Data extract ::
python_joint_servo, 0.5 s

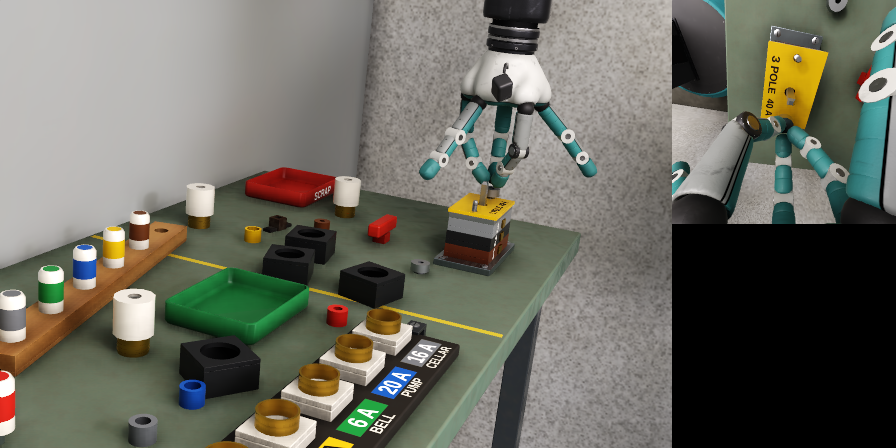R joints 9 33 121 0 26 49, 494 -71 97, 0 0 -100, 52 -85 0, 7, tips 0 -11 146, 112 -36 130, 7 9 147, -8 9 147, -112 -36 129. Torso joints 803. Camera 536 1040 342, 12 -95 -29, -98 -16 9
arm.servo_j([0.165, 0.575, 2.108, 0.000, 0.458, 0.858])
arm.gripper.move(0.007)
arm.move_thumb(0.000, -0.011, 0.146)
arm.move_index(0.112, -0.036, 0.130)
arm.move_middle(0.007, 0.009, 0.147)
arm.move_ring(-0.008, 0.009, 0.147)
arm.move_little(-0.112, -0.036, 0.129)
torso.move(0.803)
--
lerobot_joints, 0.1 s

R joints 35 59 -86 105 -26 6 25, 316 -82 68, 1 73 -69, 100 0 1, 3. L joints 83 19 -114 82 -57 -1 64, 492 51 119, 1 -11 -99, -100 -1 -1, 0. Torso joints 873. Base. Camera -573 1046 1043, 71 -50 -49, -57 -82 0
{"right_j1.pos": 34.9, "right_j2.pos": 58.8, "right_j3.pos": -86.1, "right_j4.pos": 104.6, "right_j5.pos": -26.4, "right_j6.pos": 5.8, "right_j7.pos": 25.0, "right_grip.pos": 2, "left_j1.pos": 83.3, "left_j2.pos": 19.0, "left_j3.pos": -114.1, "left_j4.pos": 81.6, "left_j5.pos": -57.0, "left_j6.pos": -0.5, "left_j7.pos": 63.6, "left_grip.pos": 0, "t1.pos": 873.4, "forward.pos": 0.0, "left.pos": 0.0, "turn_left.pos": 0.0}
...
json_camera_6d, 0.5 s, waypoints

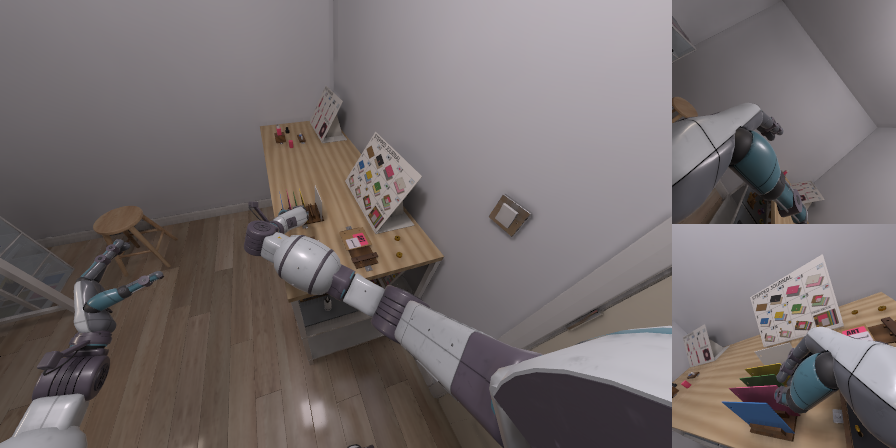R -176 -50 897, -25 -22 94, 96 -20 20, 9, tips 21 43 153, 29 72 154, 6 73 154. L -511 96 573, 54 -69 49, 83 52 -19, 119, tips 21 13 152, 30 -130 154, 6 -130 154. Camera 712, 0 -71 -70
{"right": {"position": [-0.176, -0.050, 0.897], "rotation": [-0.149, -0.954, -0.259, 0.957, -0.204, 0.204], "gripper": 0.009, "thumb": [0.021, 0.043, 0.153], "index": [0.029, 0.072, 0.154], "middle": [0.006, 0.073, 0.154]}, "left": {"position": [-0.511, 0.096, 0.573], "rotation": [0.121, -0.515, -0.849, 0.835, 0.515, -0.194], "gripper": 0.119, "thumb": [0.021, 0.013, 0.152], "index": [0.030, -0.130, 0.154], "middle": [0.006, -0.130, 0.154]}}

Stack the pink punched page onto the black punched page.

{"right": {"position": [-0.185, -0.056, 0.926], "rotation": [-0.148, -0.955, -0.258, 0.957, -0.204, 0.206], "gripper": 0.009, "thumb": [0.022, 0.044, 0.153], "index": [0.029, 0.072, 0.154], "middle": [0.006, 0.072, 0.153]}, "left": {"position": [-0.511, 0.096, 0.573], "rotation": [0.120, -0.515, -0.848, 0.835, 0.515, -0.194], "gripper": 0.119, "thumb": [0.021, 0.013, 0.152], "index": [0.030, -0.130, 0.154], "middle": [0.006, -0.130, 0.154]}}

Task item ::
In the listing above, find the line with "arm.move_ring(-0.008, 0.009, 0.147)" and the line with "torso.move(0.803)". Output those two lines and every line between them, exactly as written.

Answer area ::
arm.move_ring(-0.008, 0.009, 0.147)
arm.move_little(-0.112, -0.036, 0.129)
torso.move(0.803)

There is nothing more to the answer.